Do you take everything this literally? It quite clearly means "there but for the grace of God..." It's about acknowledging that the famine victims are human beings, just like you and I. That nothing makes us special or different, and if life were different it could just as easily be us slowly starving to death. I can't believe anybody could fail to get that tbh.

It seems more and more people do take this sort of statement literally. I have seriously wondered what has happened to people's literacy levels. Even at the time it was considered challenging, that was the point, the listener was being reminded what a position of privilege they had, for no reason other than good luck.

They take the "do they know it's Christmas time?" literally as well.

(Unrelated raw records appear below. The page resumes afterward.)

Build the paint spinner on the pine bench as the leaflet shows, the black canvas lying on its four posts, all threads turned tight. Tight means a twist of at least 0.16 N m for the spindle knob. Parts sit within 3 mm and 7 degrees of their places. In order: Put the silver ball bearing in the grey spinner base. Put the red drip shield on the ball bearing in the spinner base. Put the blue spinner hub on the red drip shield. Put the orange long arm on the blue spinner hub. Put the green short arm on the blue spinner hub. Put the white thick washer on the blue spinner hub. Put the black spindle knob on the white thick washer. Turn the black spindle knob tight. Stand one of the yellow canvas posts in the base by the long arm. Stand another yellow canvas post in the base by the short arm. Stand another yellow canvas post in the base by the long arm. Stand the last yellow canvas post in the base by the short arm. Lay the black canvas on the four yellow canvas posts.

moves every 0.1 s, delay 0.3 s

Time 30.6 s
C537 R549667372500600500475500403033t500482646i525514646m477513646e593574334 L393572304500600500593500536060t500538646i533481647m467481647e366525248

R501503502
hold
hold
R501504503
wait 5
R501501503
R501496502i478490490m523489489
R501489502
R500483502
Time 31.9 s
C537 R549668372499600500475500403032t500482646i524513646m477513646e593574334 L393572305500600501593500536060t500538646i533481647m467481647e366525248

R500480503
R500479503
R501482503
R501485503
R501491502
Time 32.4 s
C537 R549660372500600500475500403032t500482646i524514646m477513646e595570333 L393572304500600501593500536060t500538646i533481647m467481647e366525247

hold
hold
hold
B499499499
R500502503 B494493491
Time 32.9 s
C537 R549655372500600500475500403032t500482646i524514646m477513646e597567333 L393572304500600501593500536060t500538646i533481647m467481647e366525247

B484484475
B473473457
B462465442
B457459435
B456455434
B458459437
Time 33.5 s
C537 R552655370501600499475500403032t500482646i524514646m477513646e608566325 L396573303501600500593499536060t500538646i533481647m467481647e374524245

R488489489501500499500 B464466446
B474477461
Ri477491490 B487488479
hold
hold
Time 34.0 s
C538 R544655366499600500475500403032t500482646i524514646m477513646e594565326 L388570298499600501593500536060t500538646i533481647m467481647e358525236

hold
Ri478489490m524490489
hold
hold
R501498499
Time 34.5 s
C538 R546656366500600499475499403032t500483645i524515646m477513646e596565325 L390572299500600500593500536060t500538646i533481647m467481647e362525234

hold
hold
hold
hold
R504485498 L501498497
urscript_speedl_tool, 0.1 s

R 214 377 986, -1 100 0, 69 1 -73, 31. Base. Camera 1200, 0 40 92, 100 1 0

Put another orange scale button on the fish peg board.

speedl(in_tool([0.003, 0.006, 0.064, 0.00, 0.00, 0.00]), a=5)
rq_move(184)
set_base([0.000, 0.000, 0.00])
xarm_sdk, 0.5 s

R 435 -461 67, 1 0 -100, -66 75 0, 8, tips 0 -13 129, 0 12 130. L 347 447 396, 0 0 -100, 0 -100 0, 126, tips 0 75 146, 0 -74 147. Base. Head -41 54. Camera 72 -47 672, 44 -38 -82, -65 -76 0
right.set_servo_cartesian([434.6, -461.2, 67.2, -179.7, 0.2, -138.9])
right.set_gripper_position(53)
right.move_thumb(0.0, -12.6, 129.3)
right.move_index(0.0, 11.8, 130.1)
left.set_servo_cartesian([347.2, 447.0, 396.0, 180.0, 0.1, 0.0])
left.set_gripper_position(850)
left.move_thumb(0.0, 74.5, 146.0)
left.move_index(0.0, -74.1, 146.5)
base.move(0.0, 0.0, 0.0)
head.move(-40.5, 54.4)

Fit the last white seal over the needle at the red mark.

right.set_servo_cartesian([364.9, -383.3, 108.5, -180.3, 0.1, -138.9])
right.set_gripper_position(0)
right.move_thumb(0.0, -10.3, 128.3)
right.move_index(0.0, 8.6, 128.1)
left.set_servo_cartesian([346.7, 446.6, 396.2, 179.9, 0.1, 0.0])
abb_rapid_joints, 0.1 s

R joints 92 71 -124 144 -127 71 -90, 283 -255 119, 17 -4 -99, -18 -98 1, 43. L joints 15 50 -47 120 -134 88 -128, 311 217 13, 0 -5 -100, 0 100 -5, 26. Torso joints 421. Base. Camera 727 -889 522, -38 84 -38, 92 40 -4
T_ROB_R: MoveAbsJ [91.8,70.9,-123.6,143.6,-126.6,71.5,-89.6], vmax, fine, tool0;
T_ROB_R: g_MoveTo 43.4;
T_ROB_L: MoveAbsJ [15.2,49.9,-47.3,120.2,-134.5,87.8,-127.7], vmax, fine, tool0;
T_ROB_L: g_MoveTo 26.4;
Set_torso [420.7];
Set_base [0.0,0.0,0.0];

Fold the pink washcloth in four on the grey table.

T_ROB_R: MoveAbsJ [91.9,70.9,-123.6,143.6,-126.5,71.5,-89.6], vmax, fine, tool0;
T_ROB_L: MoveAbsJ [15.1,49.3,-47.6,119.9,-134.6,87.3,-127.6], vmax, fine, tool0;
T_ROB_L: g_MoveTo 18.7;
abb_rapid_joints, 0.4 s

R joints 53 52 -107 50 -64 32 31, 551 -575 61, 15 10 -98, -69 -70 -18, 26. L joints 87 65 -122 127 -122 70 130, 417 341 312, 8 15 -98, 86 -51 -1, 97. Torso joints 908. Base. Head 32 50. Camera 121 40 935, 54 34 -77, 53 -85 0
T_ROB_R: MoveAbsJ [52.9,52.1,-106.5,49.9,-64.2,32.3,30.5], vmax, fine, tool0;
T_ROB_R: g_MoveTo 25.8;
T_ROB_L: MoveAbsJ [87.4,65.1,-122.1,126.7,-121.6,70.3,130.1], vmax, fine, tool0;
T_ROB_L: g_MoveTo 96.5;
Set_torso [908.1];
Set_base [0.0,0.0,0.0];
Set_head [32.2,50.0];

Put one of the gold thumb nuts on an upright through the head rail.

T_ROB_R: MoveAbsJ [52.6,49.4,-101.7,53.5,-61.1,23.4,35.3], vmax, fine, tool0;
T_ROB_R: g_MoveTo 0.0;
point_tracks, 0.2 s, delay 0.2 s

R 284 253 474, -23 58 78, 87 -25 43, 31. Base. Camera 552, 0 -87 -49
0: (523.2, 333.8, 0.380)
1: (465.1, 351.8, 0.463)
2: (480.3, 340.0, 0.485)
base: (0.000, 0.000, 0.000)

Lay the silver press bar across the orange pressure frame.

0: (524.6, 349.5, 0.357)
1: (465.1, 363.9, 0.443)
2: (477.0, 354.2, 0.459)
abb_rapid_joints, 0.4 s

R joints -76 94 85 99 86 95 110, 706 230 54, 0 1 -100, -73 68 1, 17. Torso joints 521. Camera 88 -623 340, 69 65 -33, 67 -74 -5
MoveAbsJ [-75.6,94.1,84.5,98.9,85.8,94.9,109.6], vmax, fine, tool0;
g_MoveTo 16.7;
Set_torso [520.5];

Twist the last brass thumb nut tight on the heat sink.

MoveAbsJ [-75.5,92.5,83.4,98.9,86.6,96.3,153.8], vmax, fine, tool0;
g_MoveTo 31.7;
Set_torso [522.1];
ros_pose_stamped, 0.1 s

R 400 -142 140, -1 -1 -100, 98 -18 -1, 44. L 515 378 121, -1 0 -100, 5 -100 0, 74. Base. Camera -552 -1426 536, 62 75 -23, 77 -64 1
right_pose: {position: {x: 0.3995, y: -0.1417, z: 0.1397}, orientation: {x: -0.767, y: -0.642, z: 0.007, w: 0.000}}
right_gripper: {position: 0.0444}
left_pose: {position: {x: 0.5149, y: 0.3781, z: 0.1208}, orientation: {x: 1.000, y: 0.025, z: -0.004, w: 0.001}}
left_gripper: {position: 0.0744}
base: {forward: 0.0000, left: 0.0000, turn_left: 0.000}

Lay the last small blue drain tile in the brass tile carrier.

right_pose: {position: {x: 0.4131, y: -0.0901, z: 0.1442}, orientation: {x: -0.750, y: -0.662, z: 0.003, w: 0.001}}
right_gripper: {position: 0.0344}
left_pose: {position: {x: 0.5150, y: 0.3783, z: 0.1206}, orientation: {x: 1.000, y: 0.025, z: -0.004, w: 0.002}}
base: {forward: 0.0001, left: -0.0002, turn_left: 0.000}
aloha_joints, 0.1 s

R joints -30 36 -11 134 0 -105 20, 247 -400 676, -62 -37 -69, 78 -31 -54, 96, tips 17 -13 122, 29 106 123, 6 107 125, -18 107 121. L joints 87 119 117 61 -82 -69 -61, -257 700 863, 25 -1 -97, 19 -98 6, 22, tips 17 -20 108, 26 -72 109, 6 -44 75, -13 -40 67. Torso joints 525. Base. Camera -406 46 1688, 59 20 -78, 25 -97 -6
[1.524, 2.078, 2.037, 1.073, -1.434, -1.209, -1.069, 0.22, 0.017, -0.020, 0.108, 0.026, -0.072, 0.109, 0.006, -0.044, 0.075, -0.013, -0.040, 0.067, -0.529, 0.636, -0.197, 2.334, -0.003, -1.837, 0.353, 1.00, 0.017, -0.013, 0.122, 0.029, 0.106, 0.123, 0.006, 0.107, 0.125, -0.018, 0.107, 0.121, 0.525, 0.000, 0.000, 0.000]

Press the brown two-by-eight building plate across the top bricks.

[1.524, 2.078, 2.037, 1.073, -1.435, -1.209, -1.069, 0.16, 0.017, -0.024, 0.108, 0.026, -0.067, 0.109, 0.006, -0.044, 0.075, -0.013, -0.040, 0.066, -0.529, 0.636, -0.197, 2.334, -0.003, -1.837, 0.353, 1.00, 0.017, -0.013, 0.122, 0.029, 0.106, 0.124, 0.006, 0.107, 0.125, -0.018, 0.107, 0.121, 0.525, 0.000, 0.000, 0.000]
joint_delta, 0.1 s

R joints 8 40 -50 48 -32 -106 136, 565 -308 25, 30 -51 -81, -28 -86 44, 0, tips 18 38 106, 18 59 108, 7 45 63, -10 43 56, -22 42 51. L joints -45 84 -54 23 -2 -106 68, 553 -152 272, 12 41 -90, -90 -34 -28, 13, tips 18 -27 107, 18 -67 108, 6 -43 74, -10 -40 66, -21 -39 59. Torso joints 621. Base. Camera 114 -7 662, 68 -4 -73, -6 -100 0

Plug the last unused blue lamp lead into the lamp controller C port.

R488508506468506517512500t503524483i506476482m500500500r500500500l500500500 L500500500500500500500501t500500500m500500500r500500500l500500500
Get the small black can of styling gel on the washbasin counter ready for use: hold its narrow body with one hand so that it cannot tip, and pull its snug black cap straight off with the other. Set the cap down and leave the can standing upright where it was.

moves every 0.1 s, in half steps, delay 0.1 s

emilybrontescorsett · 26/12/2020 09:16

The whole point of Band Aid was to raise money and awareness for Ethiopia. I personally have never liked the song and must be the only person not to have sat and watched the whole Live Aid performance. I had a Saturday job at the time and nothing would have made me sat and watched some of the band's performing. It seems to me as though some artists get a free pass whereas others get slated for misdomeanors. I can't understand why people object to Fairy Tale of New York yet listen to Santa Baby or Baby it's cold outside. Seems it's fine to use rapey language and promote slaughtering animals just to wear their skin, but use a word which the writer said was a term for scrubbers /tramps insert what ever word and people are up in arms. Again the song is about a different kind of Christmas to the ones usually portrayed. It reflects on a very imperfect relationship one where insults are thrown around as is the case in the real world, and the language was very realistic for the time.

ToffeePennie · 26/12/2020 09:22

I listen to and sing songs I like.
I can’t stand MJ so I don’t listen. I’ve never liked the band aid Christmas song - it’s always been a depressing song for Christmas time to me, far too depressing to want to listen to.
I like songs that I can properly sing to!